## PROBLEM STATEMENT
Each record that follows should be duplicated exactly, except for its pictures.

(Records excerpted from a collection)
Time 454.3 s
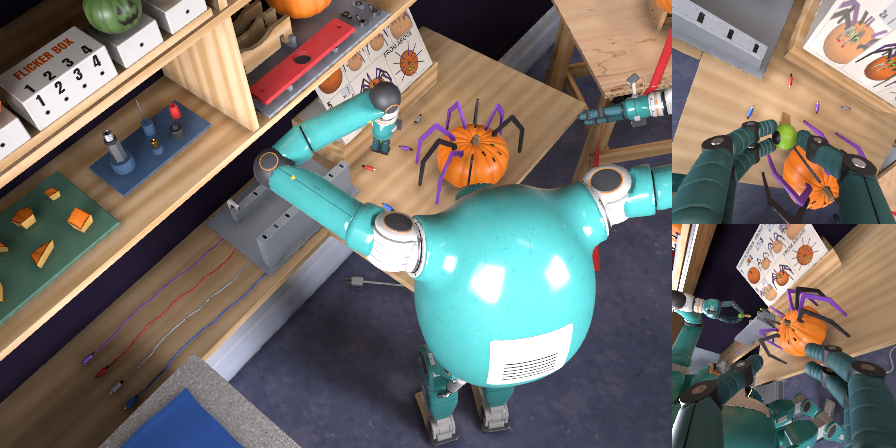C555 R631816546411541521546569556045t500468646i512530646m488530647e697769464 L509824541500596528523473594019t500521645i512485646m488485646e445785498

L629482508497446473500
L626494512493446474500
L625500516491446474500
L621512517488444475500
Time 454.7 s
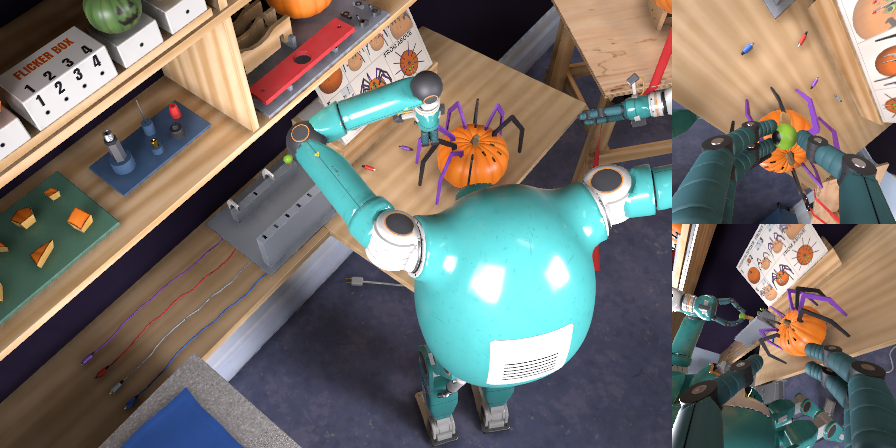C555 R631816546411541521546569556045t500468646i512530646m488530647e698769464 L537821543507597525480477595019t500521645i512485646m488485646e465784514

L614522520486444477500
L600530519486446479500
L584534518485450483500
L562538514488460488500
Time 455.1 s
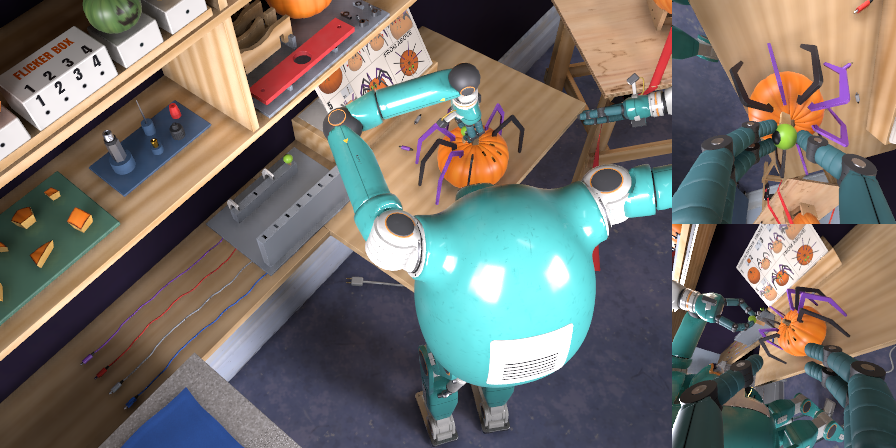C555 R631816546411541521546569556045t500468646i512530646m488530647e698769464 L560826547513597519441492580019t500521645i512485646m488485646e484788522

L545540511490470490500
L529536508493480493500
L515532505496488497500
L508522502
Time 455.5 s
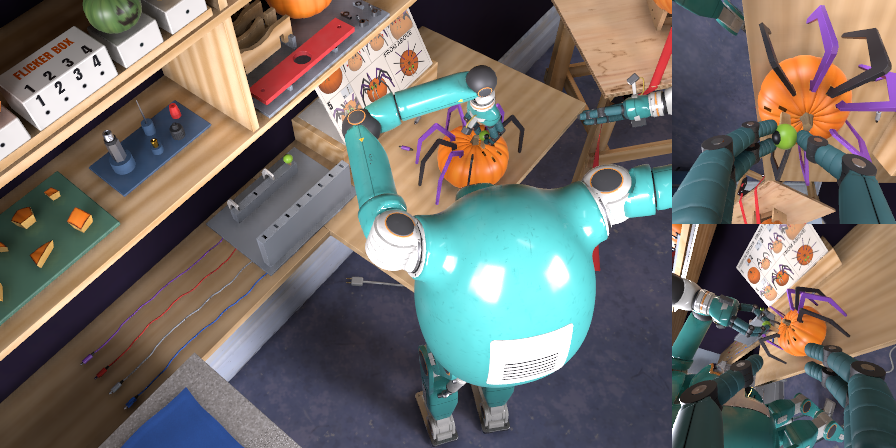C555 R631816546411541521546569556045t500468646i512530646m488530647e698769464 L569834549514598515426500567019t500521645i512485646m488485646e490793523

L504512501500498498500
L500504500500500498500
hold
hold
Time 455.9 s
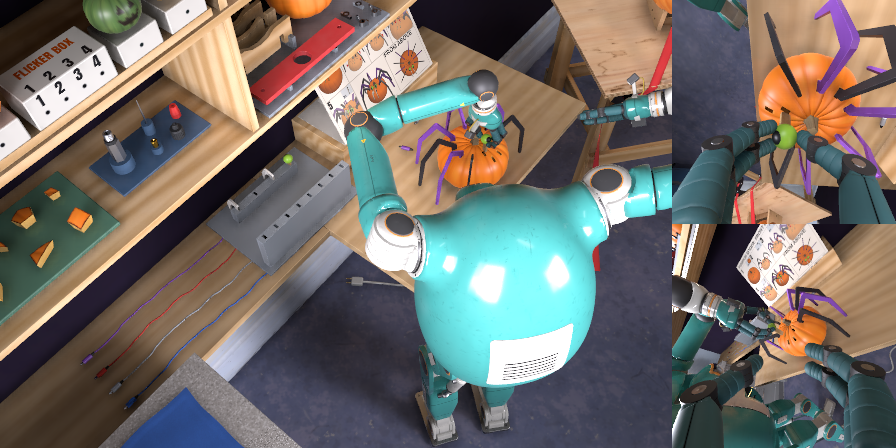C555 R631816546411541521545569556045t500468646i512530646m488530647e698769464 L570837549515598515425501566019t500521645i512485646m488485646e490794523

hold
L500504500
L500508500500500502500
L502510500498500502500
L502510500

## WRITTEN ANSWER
Time 454.3 s
C555 R631816546411541521546569556045t500468646i512530646m488530647e697769464 L509824541500596528523473594019t500521645i512485646m488485646e445785498

L629482508497446473500
L626494512493446474500
L625500516491446474500
L621512517488444475500
Time 454.7 s
C555 R631816546411541521546569556045t500468646i512530646m488530647e698769464 L537821543507597525480477595019t500521645i512485646m488485646e465784514

L614522520486444477500
L600530519486446479500
L584534518485450483500
L562538514488460488500
Time 455.1 s
C555 R631816546411541521546569556045t500468646i512530646m488530647e698769464 L560826547513597519441492580019t500521645i512485646m488485646e484788522

L545540511490470490500
L529536508493480493500
L515532505496488497500
L508522502
Time 455.5 s
C555 R631816546411541521546569556045t500468646i512530646m488530647e698769464 L569834549514598515426500567019t500521645i512485646m488485646e490793523

L504512501500498498500
L500504500500500498500
hold
hold
Time 455.9 s
C555 R631816546411541521545569556045t500468646i512530646m488530647e698769464 L570837549515598515425501566019t500521645i512485646m488485646e490794523

hold
L500504500
L500508500500500502500
L502510500498500502500
L502510500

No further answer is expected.